Go and Proclaim the Good News -- Alternative Lectionary for Easter Sunday
The journey that takes us from Bethlehem to Nazaereth and to Jerusalem has reached its completion. The triumphant entry of Palm Sunday gave way to the tragedy of Good Friday, but God has the final word -- raising Jesus from the dead. In this alternative set of readings that David Ackerman has chosen for Easter (in Beyond the Lectionary), we are confronted by the centrality of the Resurrection. He invites us to witness Elijah's intervention that brings back to life a young boy (did he just do some CPR or is this a miracle story?). In Acts 13 Paul offers a brief summary of the Gospel message that culminates in the Resurrection -- this can help us get to the center of the Christian confession. But perhaps most interesting to the preacher -- and rather risky -- is the invitation to take up the "Longer Ending of Mark", with its accent on the miraculous signs that will follow the proclamation of the Gospel. Although we can easily put this passage off to the side because it might not be original, is there not a message waiting to be released? Or, are we wanting to play it safe with a more modern rendition that makes the resurrection palatable to the modern mindset? In my own post-modern leap, I've decided to take up Mark 16 -- see you on the other side.
“Go and Proclaim the Good News”
Call to Worship: Isaiah 52:1-2 NRSV
One: Awake, awake, put on your strength, O Zion! Put on your beautiful garments, O Jerusalem, the holy city; for the uncircumcised and the unclean shall enter you no more.
Many: Shake yourself from the dust, rise up, O captive Jerusalem; loose the bonds from your neck, O captive daughter Zion!
Gathering Prayer: God, we gather, as the first Christians gathered early on the first day of the week, to bear witness to something that changed everything in this world. We come to make the Easter proclamation: “Alleluia! Christ is risen. Christ is risen indeed. Alleluia!” As we proclaim these words, let us rejoice in the victory that you won when you turned the tables on the powers of sin and death in this world.
Confession: God, the news of the resurrection almost seems too good to be true. It is hard for us to believe, and our doubts keep us from fully trusting you, as we should. Forgive us, God, and help us to see that the resurrection of Jesus gives us life that is real and greater than we ever could have imagined.
Assurance: “Grave, where is your victory? Death, where is your sting? Death is swallowed up in victory!” Christ is risen today, and through his rising, we know that we, too, rise from the dust of death to newness of life. Alleluia! Thanks be to God.
Scriptures: 2 Kings 4:18-20, 32-37 – “A Boy Raised to Life”
Acts 13:26-31 – “Summary of Jesus’ Ministry”
Mark 16:9-20 – “The Longer Ending of Mark”
Commentaries and sermon helps are available in Beyond the Lectionary.

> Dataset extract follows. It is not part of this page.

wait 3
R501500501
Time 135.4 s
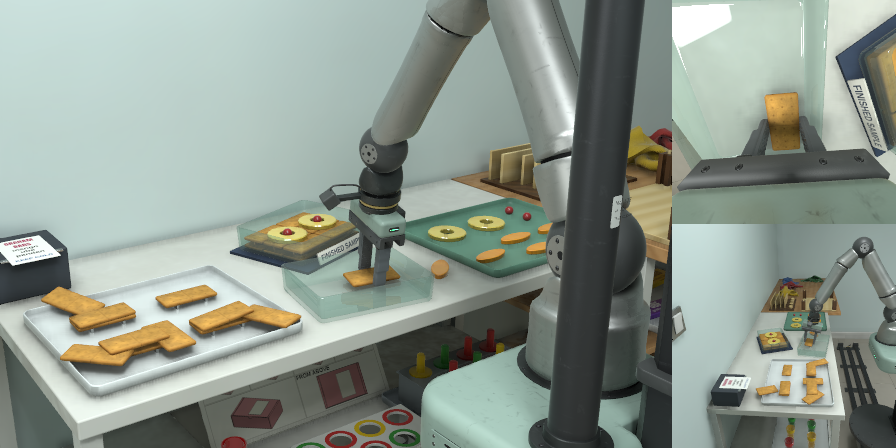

- Compare 2 Kings 4:18-20, 32-37 with 1 Kings17:17-24. How are these stories similar? What points do you think they make about Elijah and Elisha? Why might the story in 2 Kings 4 be important to share today? Who gets raised and under what circumstances?

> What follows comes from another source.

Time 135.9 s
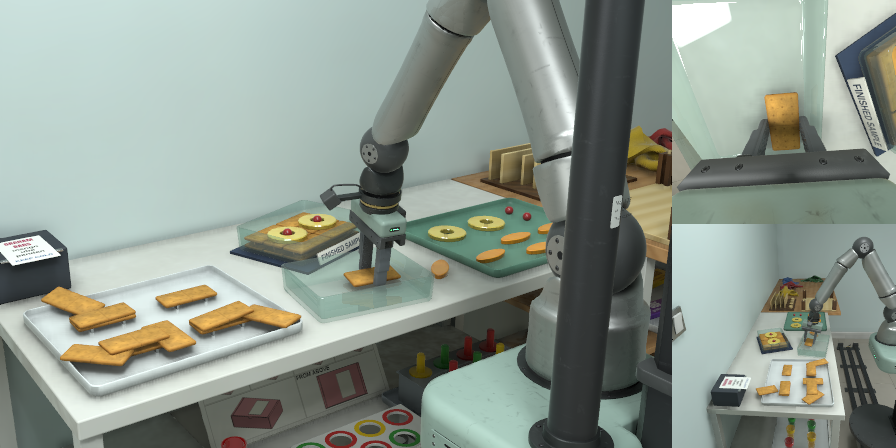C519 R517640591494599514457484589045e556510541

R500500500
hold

- What stands out in for you in Paul’s summary in Acts 13 of Jesus’ ministry, death and resurrection?
- The longer ending in Mark 16 rarely gets addressed because most scholars believe it to be a later addition to the book. But its influence on the church through the centuries is undeniable. What do you think of v 19, which reads, “They will pick up snakes in their hands, and if they drink any deadly thing, it will not hurt them; they will lay their hands on the sick, and they will recover”? Do you think this verse is meant to be understood literally? If not, how?
- While Easter is a day of joy and celebration, it also is a day of mystery. What does the resurrection mean to you? Does it make sense in our world today? Does it have to make sense?
Prayer of Thanksgiving: We praise you, God, for showing us the way to the life of your promised resurrection. You have seen us and known us and loved us into life. Thank you, God, for showing us grace beyond our wildest expectations.
Benediction: Jesus tells us to go and make disciples everywhere. So today, as we have this incredible news, let’s go, and share the resurrection message with our lives. Amen.